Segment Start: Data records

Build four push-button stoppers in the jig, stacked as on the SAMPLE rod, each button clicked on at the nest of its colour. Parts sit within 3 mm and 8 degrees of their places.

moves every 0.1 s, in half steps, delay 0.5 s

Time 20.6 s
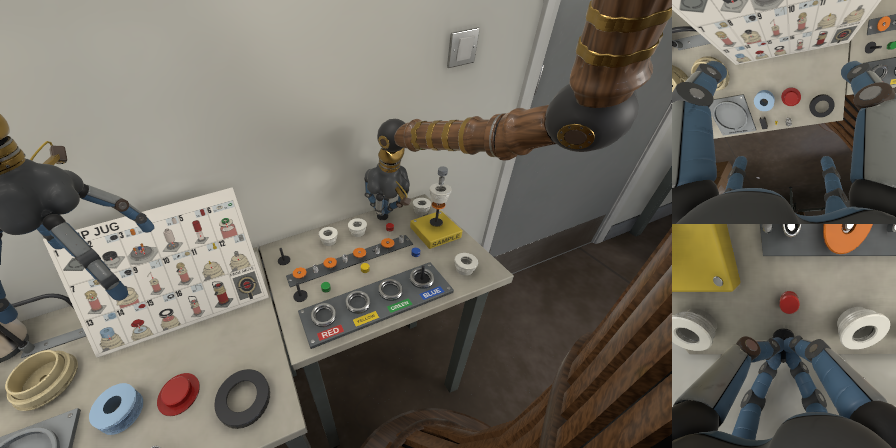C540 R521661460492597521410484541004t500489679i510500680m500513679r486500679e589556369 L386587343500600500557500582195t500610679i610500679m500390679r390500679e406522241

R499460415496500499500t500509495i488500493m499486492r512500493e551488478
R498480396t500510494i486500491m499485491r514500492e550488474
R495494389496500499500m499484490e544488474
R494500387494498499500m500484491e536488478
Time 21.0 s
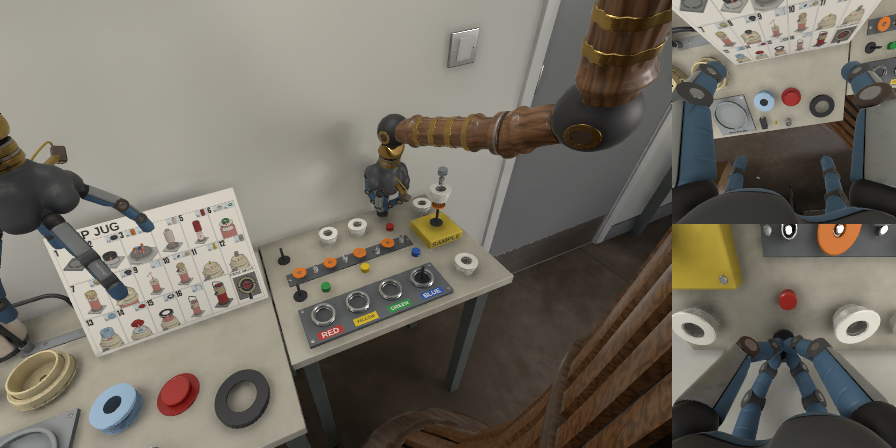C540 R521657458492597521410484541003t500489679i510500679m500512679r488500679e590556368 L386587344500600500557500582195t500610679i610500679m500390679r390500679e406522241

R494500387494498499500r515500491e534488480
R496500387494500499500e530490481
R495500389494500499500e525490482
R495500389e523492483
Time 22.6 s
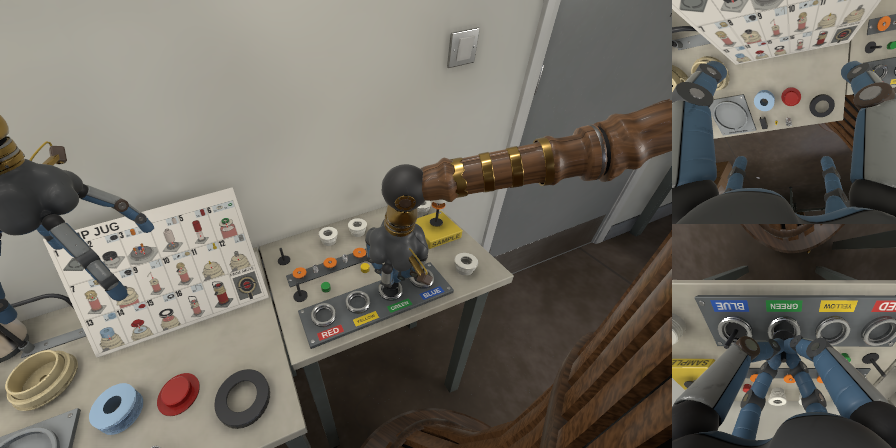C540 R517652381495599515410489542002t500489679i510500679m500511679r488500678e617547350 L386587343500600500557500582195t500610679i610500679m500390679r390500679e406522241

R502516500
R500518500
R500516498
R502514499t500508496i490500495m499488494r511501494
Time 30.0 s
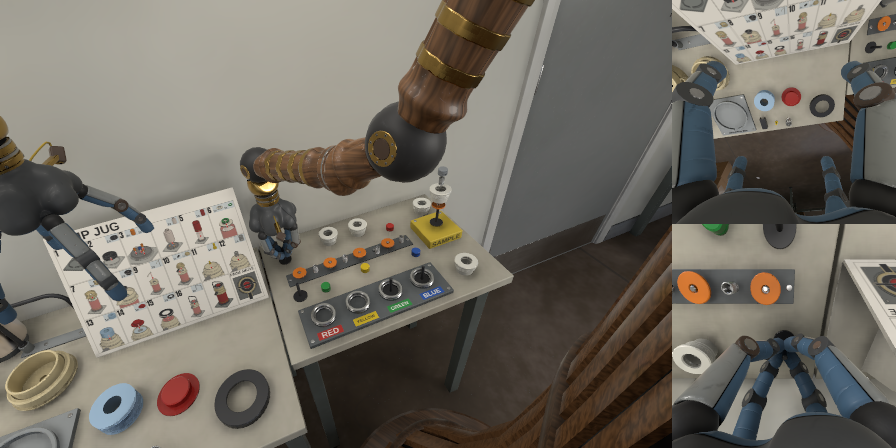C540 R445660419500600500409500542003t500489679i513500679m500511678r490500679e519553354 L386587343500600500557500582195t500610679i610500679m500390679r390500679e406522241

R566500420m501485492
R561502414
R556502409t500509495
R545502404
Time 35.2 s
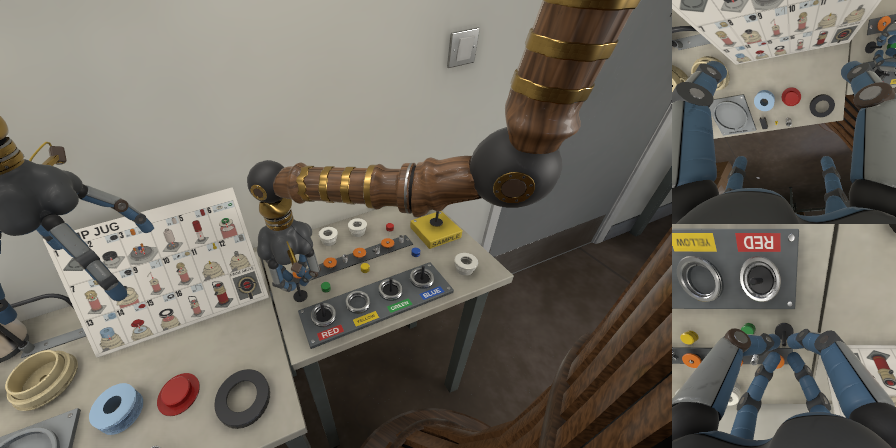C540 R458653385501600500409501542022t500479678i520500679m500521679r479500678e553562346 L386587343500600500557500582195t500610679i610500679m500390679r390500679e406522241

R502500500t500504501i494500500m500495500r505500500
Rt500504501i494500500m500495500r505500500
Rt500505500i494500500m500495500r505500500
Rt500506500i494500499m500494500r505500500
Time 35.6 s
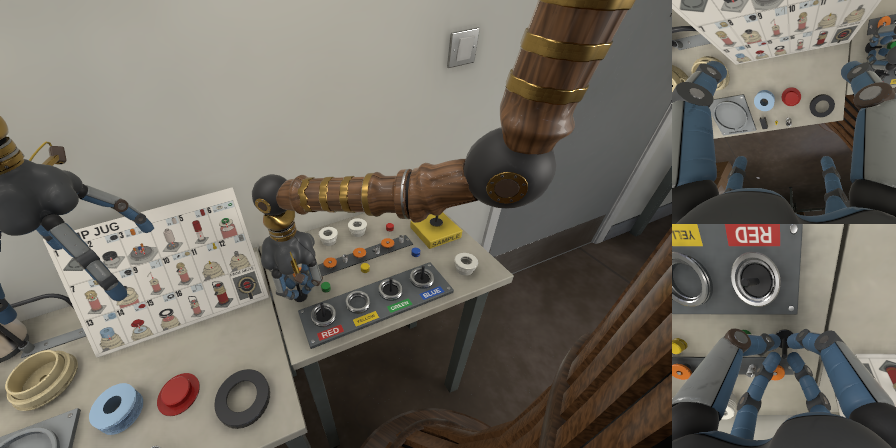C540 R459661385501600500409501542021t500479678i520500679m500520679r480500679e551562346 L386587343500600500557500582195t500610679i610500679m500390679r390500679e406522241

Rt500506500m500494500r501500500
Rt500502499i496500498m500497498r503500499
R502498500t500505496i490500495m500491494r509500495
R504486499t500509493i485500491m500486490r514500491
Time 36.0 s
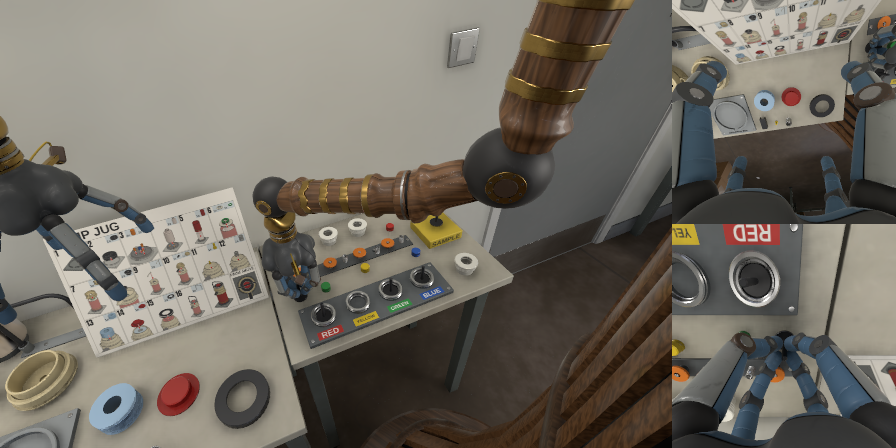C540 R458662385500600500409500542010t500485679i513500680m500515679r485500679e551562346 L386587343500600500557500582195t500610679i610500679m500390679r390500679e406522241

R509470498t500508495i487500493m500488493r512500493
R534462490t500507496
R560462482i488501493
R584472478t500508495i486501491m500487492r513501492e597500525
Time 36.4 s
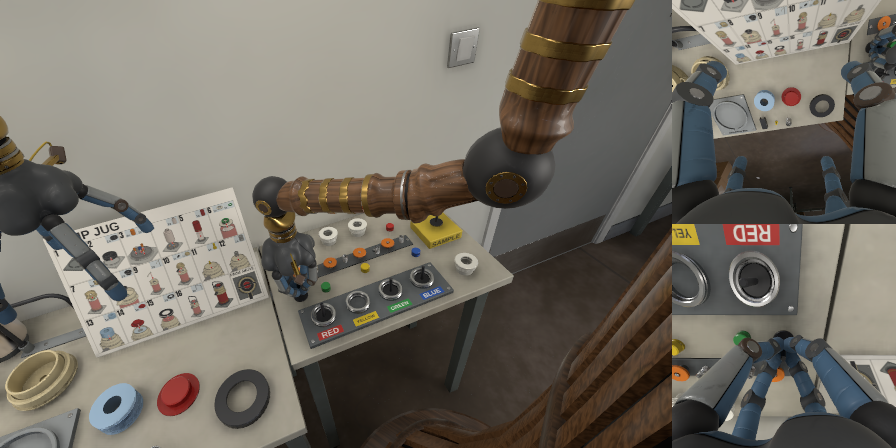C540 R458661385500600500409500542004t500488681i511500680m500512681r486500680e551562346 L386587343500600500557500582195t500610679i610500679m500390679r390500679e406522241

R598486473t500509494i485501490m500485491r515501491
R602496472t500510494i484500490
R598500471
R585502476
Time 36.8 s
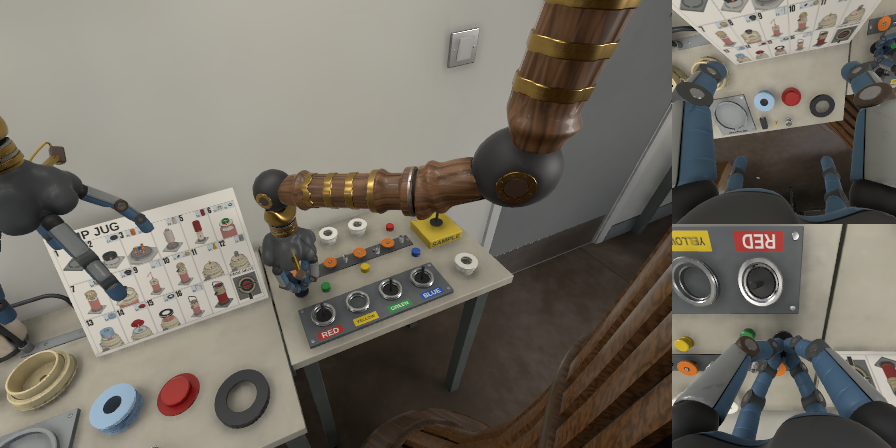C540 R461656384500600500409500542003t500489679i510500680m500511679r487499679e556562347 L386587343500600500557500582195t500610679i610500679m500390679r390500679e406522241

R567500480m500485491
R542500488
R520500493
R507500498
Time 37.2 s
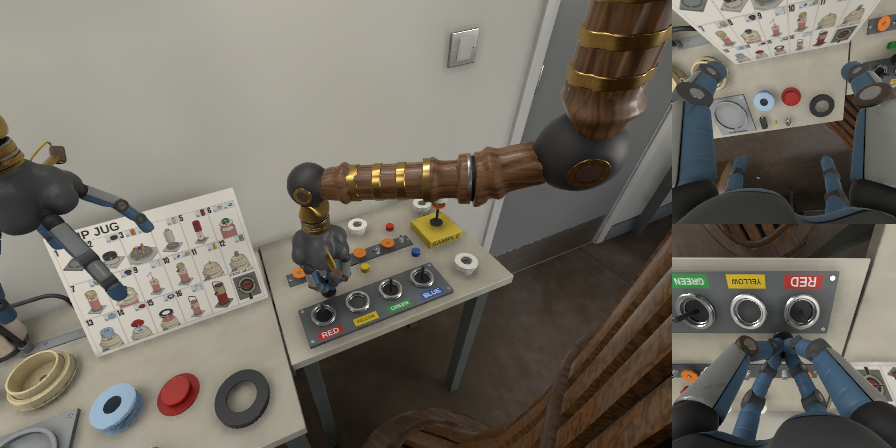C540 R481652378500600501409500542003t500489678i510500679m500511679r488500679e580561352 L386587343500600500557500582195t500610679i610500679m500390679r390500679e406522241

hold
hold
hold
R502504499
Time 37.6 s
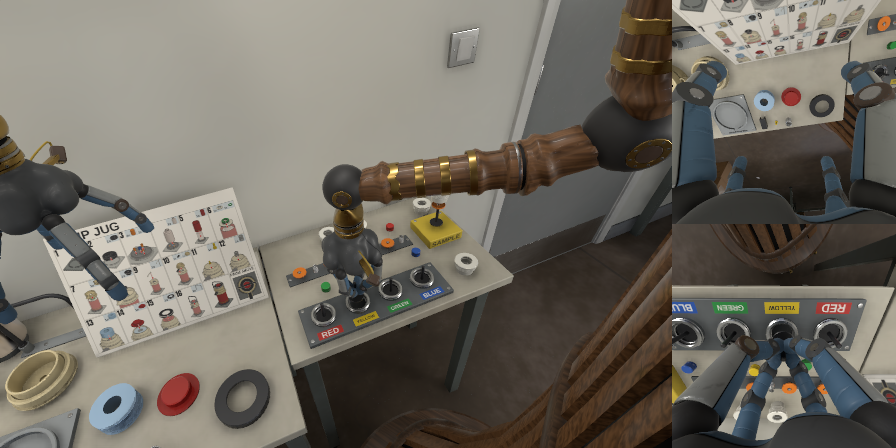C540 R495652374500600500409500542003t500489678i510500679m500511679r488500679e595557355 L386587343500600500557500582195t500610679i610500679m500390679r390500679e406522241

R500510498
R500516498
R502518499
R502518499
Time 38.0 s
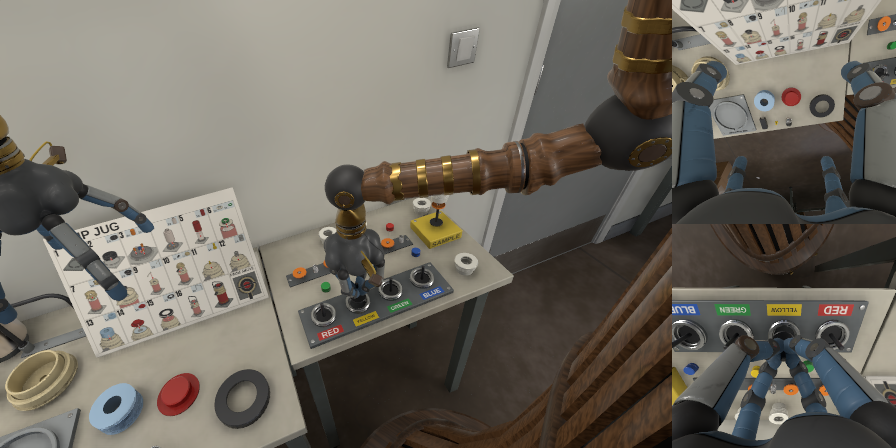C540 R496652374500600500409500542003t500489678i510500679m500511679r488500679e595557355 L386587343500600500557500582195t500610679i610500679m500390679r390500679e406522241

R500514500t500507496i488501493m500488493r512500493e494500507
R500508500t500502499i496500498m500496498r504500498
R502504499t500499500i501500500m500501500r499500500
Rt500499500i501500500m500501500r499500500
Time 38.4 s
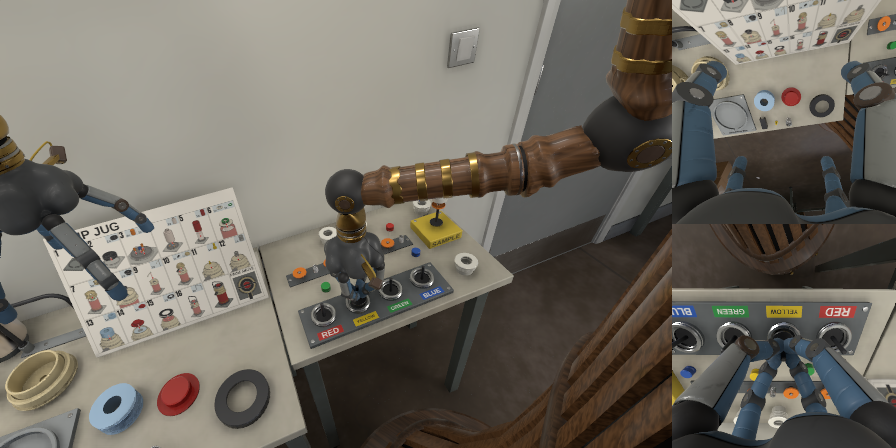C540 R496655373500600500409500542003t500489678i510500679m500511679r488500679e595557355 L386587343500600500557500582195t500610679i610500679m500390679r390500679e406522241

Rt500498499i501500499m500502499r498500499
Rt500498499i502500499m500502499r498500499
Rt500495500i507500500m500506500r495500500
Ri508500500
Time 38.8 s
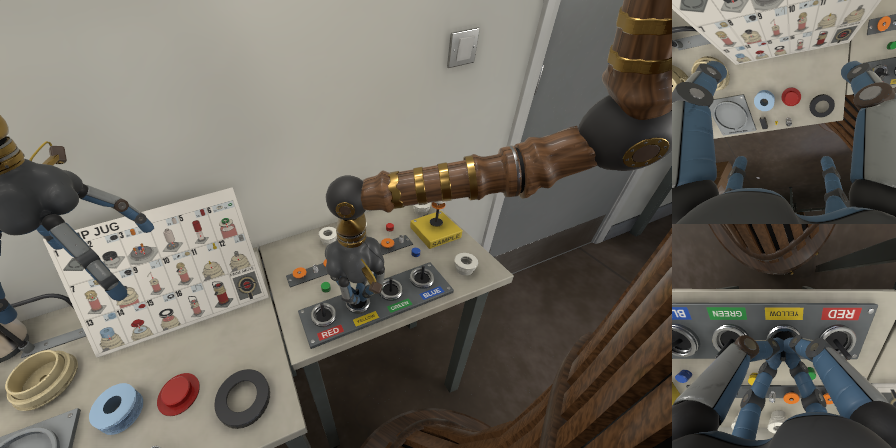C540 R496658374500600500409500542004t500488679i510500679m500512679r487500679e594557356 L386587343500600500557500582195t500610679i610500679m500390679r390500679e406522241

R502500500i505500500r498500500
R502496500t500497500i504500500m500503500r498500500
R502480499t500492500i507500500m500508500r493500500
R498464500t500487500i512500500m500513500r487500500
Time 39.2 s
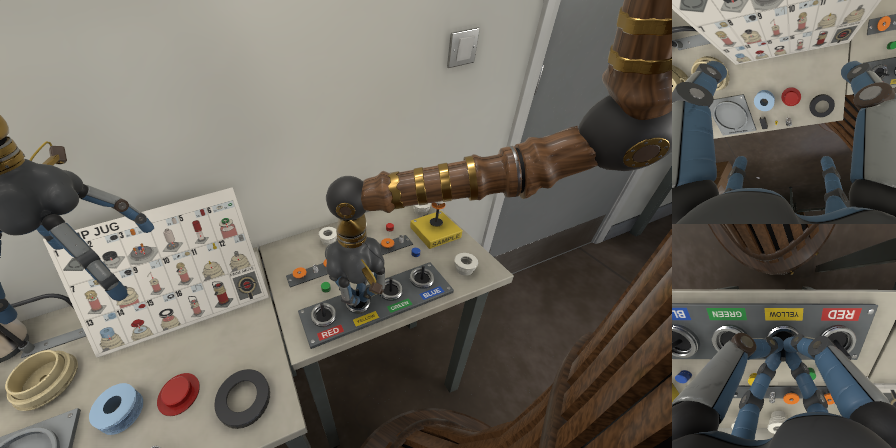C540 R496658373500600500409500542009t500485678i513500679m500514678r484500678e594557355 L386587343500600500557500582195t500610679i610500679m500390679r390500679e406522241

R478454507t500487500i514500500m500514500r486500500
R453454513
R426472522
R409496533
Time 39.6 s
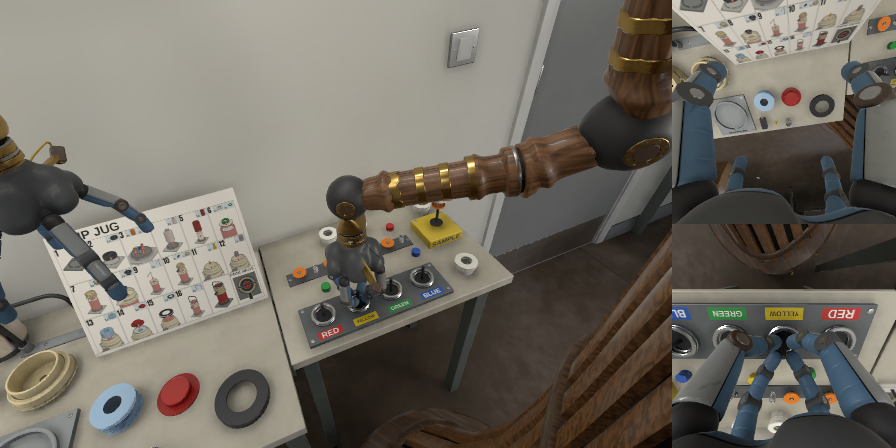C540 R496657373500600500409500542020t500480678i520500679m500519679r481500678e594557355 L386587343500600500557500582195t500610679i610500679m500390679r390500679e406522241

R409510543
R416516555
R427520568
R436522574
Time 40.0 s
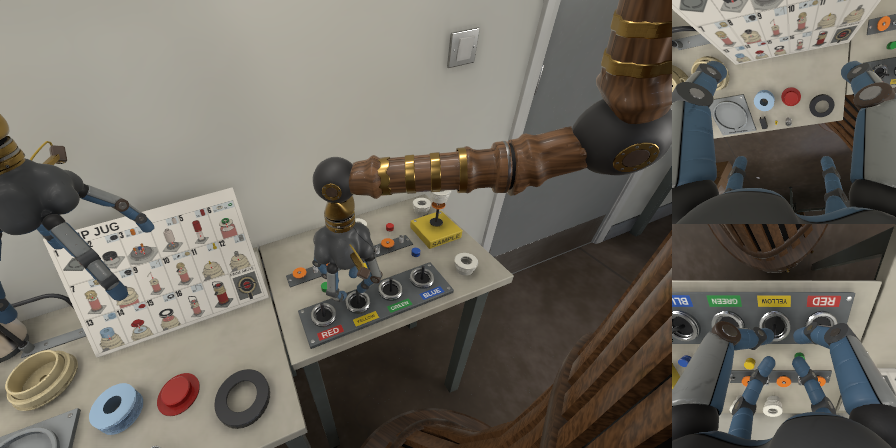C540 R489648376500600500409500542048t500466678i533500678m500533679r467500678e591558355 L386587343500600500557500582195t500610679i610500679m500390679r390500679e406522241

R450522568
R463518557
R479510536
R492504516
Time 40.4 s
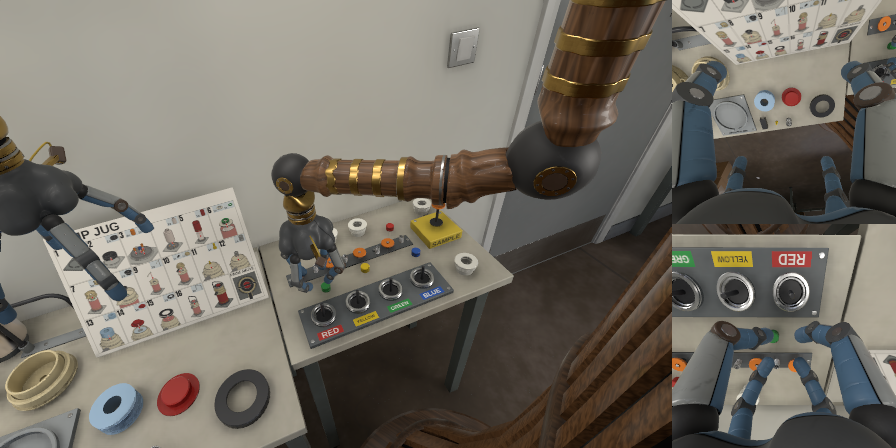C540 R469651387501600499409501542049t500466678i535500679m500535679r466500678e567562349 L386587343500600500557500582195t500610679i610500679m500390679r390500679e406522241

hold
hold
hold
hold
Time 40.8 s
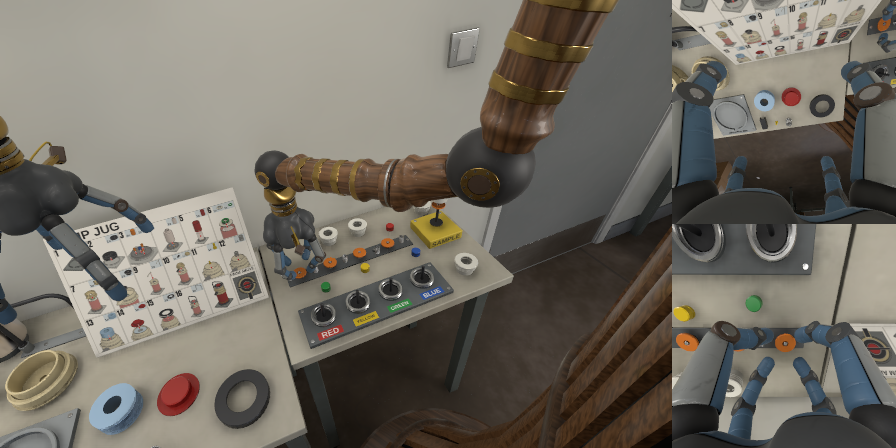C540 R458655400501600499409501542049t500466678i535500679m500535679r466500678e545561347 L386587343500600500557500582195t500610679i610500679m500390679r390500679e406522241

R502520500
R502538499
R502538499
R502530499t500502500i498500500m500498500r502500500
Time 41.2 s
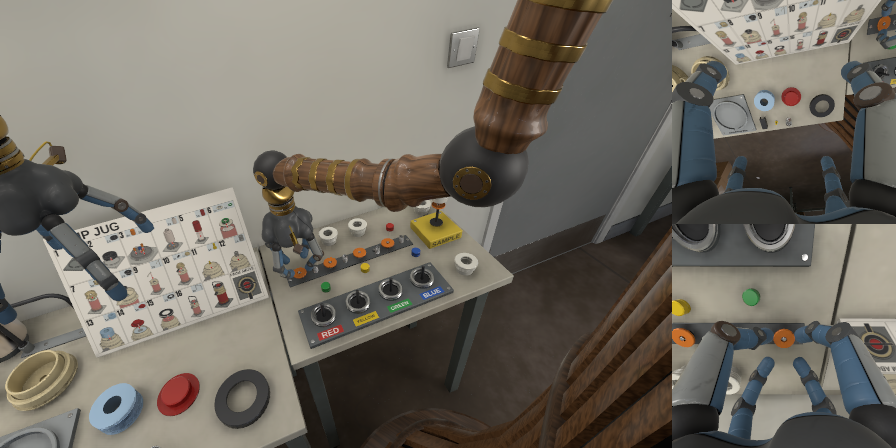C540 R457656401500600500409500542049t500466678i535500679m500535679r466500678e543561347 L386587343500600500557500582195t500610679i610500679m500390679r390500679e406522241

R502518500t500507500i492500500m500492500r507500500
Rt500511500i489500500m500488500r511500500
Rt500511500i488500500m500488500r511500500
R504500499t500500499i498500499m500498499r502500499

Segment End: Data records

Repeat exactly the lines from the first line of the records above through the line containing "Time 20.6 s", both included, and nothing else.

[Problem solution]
Build four push-button stoppers in the jig, stacked as on the SAMPLE rod, each button clicked on at the nest of its colour. Parts sit within 3 mm and 8 degrees of their places.

moves every 0.1 s, in half steps, delay 0.5 s

Time 20.6 s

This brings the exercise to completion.